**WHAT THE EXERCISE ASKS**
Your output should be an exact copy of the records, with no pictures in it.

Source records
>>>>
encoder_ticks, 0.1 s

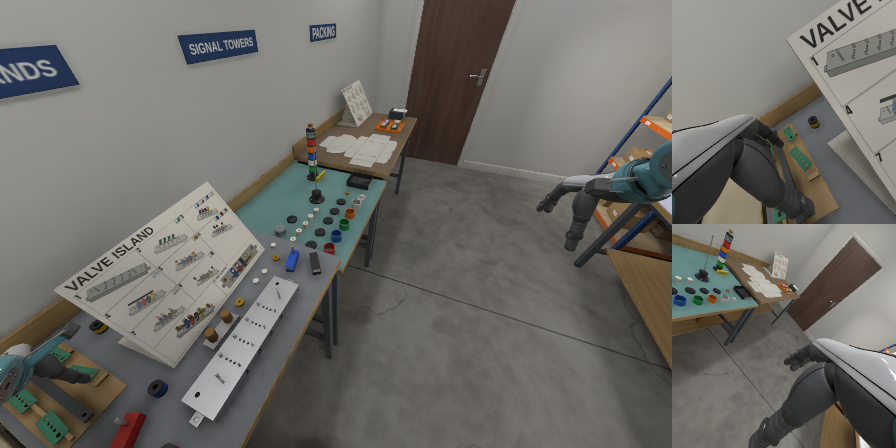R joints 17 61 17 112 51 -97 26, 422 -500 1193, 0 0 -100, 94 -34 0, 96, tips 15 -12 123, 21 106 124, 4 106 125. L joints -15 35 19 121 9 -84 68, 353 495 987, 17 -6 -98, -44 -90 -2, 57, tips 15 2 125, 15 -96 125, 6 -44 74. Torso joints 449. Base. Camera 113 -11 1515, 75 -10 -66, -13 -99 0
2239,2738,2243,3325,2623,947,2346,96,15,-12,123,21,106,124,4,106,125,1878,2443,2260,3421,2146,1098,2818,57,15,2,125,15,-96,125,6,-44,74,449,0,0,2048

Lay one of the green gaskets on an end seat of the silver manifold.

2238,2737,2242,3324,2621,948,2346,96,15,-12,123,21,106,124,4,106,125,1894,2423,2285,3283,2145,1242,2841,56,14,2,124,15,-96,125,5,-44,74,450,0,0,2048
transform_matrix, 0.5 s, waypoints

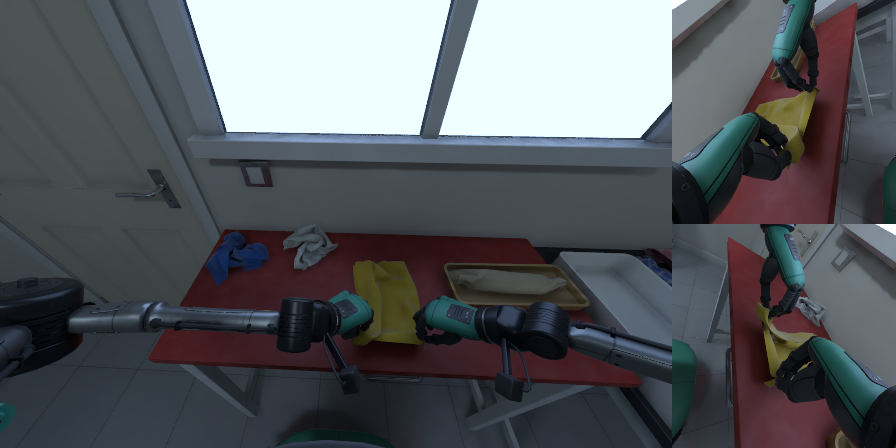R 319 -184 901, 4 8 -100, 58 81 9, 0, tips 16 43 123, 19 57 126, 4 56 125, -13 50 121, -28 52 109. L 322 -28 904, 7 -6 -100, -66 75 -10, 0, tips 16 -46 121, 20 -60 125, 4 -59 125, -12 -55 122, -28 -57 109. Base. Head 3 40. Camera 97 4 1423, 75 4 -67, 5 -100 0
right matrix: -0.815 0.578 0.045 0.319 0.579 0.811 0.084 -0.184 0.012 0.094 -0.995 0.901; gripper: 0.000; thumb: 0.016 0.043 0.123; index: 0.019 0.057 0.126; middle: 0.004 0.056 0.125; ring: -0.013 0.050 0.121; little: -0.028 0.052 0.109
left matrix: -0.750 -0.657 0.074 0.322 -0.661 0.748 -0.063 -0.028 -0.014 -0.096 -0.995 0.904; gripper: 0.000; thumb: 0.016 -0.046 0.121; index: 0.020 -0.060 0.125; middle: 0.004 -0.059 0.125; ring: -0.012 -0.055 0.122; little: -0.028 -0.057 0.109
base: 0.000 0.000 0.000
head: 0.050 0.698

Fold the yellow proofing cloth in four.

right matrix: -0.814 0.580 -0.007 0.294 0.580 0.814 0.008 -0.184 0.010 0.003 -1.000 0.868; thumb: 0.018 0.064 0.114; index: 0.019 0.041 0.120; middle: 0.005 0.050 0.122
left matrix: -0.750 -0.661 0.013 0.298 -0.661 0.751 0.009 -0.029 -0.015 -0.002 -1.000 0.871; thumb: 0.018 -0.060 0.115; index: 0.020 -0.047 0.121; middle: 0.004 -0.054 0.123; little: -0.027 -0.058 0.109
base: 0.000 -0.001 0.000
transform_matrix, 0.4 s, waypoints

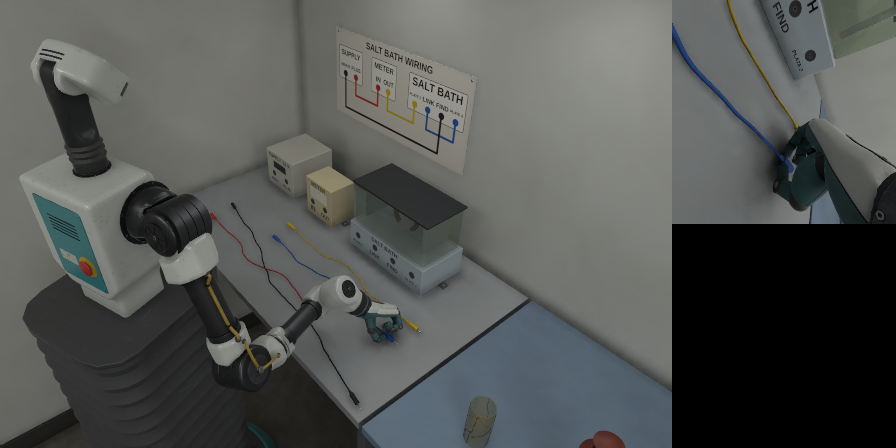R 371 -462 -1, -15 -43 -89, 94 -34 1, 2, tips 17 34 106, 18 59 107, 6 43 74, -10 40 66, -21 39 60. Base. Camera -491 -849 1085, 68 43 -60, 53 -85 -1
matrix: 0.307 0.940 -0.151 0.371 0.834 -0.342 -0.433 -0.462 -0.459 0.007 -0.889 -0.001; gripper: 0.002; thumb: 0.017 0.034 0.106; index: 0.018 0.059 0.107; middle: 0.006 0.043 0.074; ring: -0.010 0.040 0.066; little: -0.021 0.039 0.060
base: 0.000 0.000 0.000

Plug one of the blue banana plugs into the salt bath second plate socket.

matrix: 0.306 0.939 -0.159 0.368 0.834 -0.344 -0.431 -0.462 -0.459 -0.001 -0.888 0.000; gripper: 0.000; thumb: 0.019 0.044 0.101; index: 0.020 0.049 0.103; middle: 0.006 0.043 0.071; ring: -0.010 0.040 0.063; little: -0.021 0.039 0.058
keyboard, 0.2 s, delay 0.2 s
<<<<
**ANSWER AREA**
encoder_ticks, 0.1 s

R joints 17 61 17 112 51 -97 26, 422 -500 1193, 0 0 -100, 94 -34 0, 96, tips 15 -12 123, 21 106 124, 4 106 125. L joints -15 35 19 121 9 -84 68, 353 495 987, 17 -6 -98, -44 -90 -2, 57, tips 15 2 125, 15 -96 125, 6 -44 74. Torso joints 449. Base. Camera 113 -11 1515, 75 -10 -66, -13 -99 0
2239,2738,2243,3325,2623,947,2346,96,15,-12,123,21,106,124,4,106,125,1878,2443,2260,3421,2146,1098,2818,57,15,2,125,15,-96,125,6,-44,74,449,0,0,2048

Lay one of the green gaskets on an end seat of the silver manifold.

2238,2737,2242,3324,2621,948,2346,96,15,-12,123,21,106,124,4,106,125,1894,2423,2285,3283,2145,1242,2841,56,14,2,124,15,-96,125,5,-44,74,450,0,0,2048
transform_matrix, 0.5 s, waypoints

R 319 -184 901, 4 8 -100, 58 81 9, 0, tips 16 43 123, 19 57 126, 4 56 125, -13 50 121, -28 52 109. L 322 -28 904, 7 -6 -100, -66 75 -10, 0, tips 16 -46 121, 20 -60 125, 4 -59 125, -12 -55 122, -28 -57 109. Base. Head 3 40. Camera 97 4 1423, 75 4 -67, 5 -100 0
right matrix: -0.815 0.578 0.045 0.319 0.579 0.811 0.084 -0.184 0.012 0.094 -0.995 0.901; gripper: 0.000; thumb: 0.016 0.043 0.123; index: 0.019 0.057 0.126; middle: 0.004 0.056 0.125; ring: -0.013 0.050 0.121; little: -0.028 0.052 0.109
left matrix: -0.750 -0.657 0.074 0.322 -0.661 0.748 -0.063 -0.028 -0.014 -0.096 -0.995 0.904; gripper: 0.000; thumb: 0.016 -0.046 0.121; index: 0.020 -0.060 0.125; middle: 0.004 -0.059 0.125; ring: -0.012 -0.055 0.122; little: -0.028 -0.057 0.109
base: 0.000 0.000 0.000
head: 0.050 0.698

Fold the yellow proofing cloth in four.

right matrix: -0.814 0.580 -0.007 0.294 0.580 0.814 0.008 -0.184 0.010 0.003 -1.000 0.868; thumb: 0.018 0.064 0.114; index: 0.019 0.041 0.120; middle: 0.005 0.050 0.122
left matrix: -0.750 -0.661 0.013 0.298 -0.661 0.751 0.009 -0.029 -0.015 -0.002 -1.000 0.871; thumb: 0.018 -0.060 0.115; index: 0.020 -0.047 0.121; middle: 0.004 -0.054 0.123; little: -0.027 -0.058 0.109
base: 0.000 -0.001 0.000
transform_matrix, 0.4 s, waypoints

R 371 -462 -1, -15 -43 -89, 94 -34 1, 2, tips 17 34 106, 18 59 107, 6 43 74, -10 40 66, -21 39 60. Base. Camera -491 -849 1085, 68 43 -60, 53 -85 -1
matrix: 0.307 0.940 -0.151 0.371 0.834 -0.342 -0.433 -0.462 -0.459 0.007 -0.889 -0.001; gripper: 0.002; thumb: 0.017 0.034 0.106; index: 0.018 0.059 0.107; middle: 0.006 0.043 0.074; ring: -0.010 0.040 0.066; little: -0.021 0.039 0.060
base: 0.000 0.000 0.000

Plug one of the blue banana plugs into the salt bath second plate socket.

matrix: 0.306 0.939 -0.159 0.368 0.834 -0.344 -0.431 -0.462 -0.459 -0.001 -0.888 0.000; gripper: 0.000; thumb: 0.019 0.044 0.101; index: 0.020 0.049 0.103; middle: 0.006 0.043 0.071; ring: -0.010 0.040 0.063; little: -0.021 0.039 0.058
keyboard, 0.2 s, delay 0.2 s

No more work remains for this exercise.